- Operating System: MacOS
- brms Version: 2.14.4
In the new Gelman et al (2020) text, we see the following simulation on pp. 159–160.
# define the sample size
N <- 100
# define the number of continuous variables
K <- 10
# make an array of K continuous variables
X <- array(runif(N * K, 0, 1), c(N, K))
# make an additional dummy predictor
z <- sample(c(0, 1), N, replace = TRUE)
# set the data-generating values
a <- 1
b <- 1:K
theta <- 5
sigma <- 2
# simulate the outcome
y <- a + X %*% b + theta * z + rnorm(N, 0, sigma)
# save the results in a data frame
fake <- data.frame(
X = X,
y = y,
z = z)
They then fit the full model with rstanarm::stan_glm()
like so.
fit1 <- rstanarm::stan_glm(y ~ X + z, data = fake)
The resulting summary shows a model fit with an intercept, a z
slope, and 10 additional slopes for X1
through X10
.
I’m not sure I have the proper language for this, so I’ll apologize up front. But is it possible to use this array-oriented syntax in a formula
argument within brm()
? My initial naive attempt failed.
# this fails
fit2 <- brms::brm(y ~ X + z, data = fake)

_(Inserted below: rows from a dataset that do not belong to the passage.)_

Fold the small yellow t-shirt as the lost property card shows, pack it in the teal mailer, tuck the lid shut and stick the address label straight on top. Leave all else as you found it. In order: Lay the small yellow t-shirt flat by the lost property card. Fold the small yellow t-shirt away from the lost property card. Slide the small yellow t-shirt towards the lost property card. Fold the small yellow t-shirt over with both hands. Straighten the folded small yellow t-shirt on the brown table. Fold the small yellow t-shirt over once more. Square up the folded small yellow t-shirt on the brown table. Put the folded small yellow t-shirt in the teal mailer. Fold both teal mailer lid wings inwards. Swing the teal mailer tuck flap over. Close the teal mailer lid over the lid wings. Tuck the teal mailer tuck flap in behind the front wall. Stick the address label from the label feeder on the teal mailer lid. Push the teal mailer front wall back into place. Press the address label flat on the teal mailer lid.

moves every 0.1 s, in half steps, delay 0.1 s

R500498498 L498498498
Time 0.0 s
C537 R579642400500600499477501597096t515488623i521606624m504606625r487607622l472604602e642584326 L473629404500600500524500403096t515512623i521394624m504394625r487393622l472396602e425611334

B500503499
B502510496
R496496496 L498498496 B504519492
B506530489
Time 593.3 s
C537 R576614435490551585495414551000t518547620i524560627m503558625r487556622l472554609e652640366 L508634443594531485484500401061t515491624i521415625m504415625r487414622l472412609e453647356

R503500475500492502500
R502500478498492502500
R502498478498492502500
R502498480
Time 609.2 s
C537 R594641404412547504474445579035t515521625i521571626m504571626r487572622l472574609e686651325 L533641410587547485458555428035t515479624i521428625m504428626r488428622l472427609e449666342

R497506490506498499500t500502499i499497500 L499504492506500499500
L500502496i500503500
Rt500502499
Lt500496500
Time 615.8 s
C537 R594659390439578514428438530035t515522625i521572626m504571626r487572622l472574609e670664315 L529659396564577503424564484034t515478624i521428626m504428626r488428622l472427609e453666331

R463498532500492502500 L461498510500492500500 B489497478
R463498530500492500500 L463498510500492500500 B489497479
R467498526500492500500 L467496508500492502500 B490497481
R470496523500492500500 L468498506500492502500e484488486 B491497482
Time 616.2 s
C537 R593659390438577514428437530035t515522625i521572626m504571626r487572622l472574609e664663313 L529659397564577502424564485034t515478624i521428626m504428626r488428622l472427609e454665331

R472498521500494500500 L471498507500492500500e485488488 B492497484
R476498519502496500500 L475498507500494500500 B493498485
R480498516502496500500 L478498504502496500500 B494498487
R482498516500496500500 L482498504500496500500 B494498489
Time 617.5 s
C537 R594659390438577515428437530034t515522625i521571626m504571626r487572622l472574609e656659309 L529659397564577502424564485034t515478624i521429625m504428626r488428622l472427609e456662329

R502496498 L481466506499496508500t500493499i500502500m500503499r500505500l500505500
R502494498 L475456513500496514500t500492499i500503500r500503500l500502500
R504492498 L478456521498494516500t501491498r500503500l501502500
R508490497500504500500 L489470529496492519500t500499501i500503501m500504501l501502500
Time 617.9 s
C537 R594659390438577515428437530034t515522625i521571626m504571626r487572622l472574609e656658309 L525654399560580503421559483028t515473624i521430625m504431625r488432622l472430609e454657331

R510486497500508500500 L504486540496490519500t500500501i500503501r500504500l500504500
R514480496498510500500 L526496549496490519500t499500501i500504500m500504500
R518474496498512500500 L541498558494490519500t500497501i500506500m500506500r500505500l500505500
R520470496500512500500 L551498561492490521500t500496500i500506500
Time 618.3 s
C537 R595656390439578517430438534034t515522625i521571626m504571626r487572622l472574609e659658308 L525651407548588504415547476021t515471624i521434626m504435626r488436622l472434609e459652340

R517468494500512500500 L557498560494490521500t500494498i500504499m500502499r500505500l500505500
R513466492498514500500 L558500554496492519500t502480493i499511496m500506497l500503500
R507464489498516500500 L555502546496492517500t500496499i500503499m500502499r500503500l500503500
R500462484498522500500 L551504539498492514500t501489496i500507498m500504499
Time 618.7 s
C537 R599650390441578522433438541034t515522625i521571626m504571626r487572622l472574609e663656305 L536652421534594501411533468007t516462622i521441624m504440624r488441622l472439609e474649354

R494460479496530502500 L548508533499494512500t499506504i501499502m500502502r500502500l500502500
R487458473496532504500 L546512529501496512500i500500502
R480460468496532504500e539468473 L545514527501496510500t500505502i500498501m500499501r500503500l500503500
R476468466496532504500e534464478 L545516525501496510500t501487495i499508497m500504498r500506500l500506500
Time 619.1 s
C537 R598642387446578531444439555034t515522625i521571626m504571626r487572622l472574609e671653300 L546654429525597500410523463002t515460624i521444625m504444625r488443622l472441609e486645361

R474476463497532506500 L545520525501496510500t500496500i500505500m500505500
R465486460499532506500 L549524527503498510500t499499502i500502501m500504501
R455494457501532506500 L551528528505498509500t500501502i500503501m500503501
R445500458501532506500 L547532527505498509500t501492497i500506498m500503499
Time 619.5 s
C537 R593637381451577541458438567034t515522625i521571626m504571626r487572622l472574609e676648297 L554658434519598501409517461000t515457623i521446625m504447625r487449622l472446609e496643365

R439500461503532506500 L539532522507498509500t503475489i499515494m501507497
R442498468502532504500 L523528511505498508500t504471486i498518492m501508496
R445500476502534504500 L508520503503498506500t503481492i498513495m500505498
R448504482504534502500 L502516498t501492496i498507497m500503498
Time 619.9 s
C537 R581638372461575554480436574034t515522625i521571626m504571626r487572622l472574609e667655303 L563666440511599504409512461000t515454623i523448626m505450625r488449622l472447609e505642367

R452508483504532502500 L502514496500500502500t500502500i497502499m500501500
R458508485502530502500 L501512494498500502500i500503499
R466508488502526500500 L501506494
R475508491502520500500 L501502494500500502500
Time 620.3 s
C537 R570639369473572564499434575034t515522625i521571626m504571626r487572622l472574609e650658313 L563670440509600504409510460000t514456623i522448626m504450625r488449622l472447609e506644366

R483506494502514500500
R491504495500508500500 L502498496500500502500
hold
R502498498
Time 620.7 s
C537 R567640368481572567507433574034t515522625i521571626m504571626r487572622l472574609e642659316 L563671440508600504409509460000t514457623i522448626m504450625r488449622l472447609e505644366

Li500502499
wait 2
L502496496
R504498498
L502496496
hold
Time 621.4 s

Instead, I get the following error message: “Error: The following variables are missing in ‘data’: ‘X’”
1 Like
Add X to the data as a matrix column and you should be good to go.
2 Likes
Huh. Thanks @paul.buerkner; it works! For those interested, here’s the updated code:
# first make the data frame without the X matrix
fake <- data.frame(
y = y,
z = z)
# then add in the X matrix by simple assignment
fake$X <- X
You can then check the data structure.
str(fake)
This returns:
'data.frame': 100 obs. of 3 variables:
$ y: num 34 44.2 39 29.5 40 ...
$ z: num 0 1 1 0 1 1 1 0 0 0 ...
$ X: num [1:100, 1:10] 0.705 0.56 0.992 0.213 0.254 ...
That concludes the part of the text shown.